Under her model, SpaceX enters at a $2.5 trillion valuation and Tesla at $1.6 trillion, producing a combined entity worth $4.1 trillion split evenly between both shareholder groups. That implies Tesla’s side of the deal would be valued at $2.05 trillion, a gain of roughly $450 billion from its current market cap. She cited Dow-DuPont and CBS-Viacom as historical examples of how markets reprice both companies toward the announced exchange ratio after a deal is unveiled.
What does a Merger of Equals mean to Elon’s compensation packages?

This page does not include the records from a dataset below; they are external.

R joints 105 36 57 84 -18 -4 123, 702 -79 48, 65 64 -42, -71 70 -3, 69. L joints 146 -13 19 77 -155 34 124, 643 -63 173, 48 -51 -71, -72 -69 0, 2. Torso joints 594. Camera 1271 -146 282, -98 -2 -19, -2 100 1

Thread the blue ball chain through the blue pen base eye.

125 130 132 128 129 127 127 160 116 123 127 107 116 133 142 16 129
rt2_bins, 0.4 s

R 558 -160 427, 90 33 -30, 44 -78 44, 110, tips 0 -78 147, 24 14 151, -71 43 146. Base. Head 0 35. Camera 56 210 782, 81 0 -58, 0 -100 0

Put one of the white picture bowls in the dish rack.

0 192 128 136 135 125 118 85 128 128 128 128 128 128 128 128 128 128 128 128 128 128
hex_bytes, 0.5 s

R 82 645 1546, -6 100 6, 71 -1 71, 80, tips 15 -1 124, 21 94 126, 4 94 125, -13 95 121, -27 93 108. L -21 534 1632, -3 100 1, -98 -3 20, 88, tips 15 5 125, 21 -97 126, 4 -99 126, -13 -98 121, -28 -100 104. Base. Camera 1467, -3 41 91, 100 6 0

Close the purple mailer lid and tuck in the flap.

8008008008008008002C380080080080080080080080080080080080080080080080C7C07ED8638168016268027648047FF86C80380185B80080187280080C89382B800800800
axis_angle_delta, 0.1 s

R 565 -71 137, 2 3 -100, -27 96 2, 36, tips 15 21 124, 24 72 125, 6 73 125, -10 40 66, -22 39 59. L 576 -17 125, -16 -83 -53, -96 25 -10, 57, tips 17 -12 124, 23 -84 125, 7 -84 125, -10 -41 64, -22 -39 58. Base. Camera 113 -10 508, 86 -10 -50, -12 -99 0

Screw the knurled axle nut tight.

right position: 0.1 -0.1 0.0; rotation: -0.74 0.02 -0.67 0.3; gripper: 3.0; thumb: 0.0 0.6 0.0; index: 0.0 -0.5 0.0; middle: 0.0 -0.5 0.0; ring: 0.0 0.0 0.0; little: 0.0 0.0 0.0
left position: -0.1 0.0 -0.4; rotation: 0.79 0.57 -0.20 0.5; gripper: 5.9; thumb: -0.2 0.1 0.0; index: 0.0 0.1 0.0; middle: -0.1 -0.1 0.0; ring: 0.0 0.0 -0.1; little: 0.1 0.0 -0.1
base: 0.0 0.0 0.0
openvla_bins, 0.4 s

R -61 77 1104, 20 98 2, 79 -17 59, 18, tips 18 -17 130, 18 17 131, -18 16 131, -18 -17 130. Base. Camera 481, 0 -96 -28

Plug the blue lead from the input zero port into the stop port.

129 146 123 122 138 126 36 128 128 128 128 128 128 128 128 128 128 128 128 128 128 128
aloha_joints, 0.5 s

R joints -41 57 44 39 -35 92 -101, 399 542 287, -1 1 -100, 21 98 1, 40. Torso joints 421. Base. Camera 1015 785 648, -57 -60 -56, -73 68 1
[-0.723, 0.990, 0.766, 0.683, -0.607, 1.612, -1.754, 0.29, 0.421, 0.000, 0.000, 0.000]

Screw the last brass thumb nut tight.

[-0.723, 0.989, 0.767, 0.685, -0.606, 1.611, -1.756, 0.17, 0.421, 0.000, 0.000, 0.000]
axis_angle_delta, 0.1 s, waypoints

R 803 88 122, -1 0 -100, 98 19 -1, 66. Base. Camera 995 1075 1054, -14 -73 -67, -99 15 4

Well, it changes everything.
Enjoy https://t.co/uekCldyITw pic.twitter.com/kolq1C9qTu
— AleXandra Merz 🇺🇲 (@TeslaBoomerMama) June 1, 2026
The SpaceX S-1 amendments also revealed just how much financial infrastructure already binds the two companies together. As Teslarati has reported, SpaceX purchased $697 million in Tesla Megapacks, $131 million in Cybertrucks, and the two companies have shared supply chain resources, and semiconductor fabrication plans since well before any merger conversation became public. A retail poll by Tesla influencer Sawyer Merritt is finding that 36% of respondents do not plan to buy SpaceX shares at IPO and 15.3% saying their decision depends on the valuation.
Do you plan on buying @SpaceX stock at its IPO?
— Sawyer Merritt (@SawyerMerritt) June 1, 2026
Whether the merger happens or not, the amended filing is seemingly moving markets and sharpened a debate that is no longer theoretical. SpaceX is weeks away from trading publicly, and Tesla shareholders are now watching every word of every filing for clues about what Musk plans to do next.